Penyebab Korban Kekerasan Seksual Anak-Anak Enggan Melapor Kasus ke Polisi

Arintha Widya - Jumat, 25 Juni 2021
Ilustrasi korban pelecehan seksual
Ilustrasi korban pelecehan seksual Freepik

Parapuan.co – Baru-baru ini kasus kekerasan seksual terhadap anak kembali mencuat, usai dilaporkannya tindakan pemerkosaan yang diduga dilakukan oknum polisi di Polsek.

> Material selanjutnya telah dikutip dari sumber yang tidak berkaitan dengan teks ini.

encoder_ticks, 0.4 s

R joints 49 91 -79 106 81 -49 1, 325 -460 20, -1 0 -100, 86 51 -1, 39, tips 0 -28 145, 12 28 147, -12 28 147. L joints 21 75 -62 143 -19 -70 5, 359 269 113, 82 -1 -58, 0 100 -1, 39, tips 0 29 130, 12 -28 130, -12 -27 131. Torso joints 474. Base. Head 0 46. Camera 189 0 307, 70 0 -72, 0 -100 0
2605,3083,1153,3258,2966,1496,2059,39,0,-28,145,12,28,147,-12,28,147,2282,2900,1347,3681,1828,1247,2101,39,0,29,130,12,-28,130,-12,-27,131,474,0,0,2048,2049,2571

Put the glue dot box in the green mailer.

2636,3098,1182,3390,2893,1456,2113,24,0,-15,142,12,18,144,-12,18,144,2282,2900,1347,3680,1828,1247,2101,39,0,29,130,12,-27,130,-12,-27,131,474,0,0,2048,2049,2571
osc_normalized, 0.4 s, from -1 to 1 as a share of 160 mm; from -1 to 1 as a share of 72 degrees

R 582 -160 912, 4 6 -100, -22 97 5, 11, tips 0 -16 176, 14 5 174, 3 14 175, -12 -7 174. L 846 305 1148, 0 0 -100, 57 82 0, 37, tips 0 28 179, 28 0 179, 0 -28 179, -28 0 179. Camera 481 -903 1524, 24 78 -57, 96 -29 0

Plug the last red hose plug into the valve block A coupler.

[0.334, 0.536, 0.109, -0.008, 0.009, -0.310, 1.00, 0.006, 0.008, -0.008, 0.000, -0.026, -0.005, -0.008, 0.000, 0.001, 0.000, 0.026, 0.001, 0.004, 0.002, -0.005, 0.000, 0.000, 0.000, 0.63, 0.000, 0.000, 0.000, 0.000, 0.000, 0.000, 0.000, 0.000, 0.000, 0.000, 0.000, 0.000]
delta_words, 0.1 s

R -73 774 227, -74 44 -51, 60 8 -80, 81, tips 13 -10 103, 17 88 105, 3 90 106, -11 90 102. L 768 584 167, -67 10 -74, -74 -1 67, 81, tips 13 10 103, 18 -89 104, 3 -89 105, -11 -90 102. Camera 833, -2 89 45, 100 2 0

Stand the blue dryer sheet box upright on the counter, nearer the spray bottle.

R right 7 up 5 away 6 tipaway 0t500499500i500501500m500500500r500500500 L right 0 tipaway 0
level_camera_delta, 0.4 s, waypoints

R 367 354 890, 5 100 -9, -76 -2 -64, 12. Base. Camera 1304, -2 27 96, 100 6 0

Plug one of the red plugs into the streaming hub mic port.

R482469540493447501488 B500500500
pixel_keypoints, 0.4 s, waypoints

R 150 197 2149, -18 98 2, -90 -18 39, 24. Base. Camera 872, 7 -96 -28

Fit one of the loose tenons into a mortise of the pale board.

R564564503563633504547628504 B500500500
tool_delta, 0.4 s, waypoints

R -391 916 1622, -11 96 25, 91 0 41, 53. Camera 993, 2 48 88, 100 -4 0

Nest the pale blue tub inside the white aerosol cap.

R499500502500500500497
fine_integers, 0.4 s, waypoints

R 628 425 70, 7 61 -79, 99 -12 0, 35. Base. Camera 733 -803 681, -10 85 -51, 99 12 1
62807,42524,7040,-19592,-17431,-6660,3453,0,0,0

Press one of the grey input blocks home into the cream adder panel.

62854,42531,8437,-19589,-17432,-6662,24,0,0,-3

Kasus pemerkosaan terhadap gadis berusia 16 tahun itu terjadi di Jailolo Selatan, Halmahera Barat, Maluku Utara.

Hal tersebut seolah membuat kita mempertanyakan peran kepolisian dalam menangani kasus kekerasan terhadap perempuan dan anak.

Jika muncul ketakutan terhadap aparat akibat kasus semacam itu, lantas kepada siapa lagi kita hendak melapor jika menerima kekerasan seksual?

Terlepas dari itu, ternyata kasus kekerasan terhadap perempuan, anak, dan remaja juga banyak ditemukan di negara lain.

Bahkan menurut penyelidikan independen di Inggris dan Wales, seperti melansir The Guardian, kasus kekerasan seksual terhadap anak banyak terjadi.

Baca Juga: Oknum Polisi Perkosa Remaja 16 Tahun di Maluku, Kemen PPPA: Berikan Pidana Berat

Ironisnya, polisi setempat justru seringkali menganggap korban yang melapor berbohong kepada aparat.

Berdasarkan penyelidikan independen itu, dilaporkan bahwa tim investigasi telah berbicara dengan 56 korban dan penyintas kekerasan seksual anak antara usia 11-21 tahun.

Dari 56 korban, disebut hanya sedikit sekali yang menyatakan bahwa mereka puas dengan tindakan yang dilakukan kepolisian.

"Banyak korban dan penyintas muda memberi tahu kami tentang tuduhan berbohong, dan satu di antara mereka bahkan disebut 'pelacur kecil'," demikian menurut laporan tim.

"Beberapa korban dan penyintas mengatakan kepada kami bahwa polisi tidak menangani masalah privasi dan kerahasiaan mereka dengan benar."

"Kami mendengar bahwa ini dapat menyebabkan pembalasan dari orang-orang yang terkait dengan pelaku."

"Kami mendengar petugas polisi berseragam mengunjungi anak-anak di sekolah dasar dan rumah keluarga mereka tanpa peringatan sebelumnya," imbuh pertanyaan tersebut.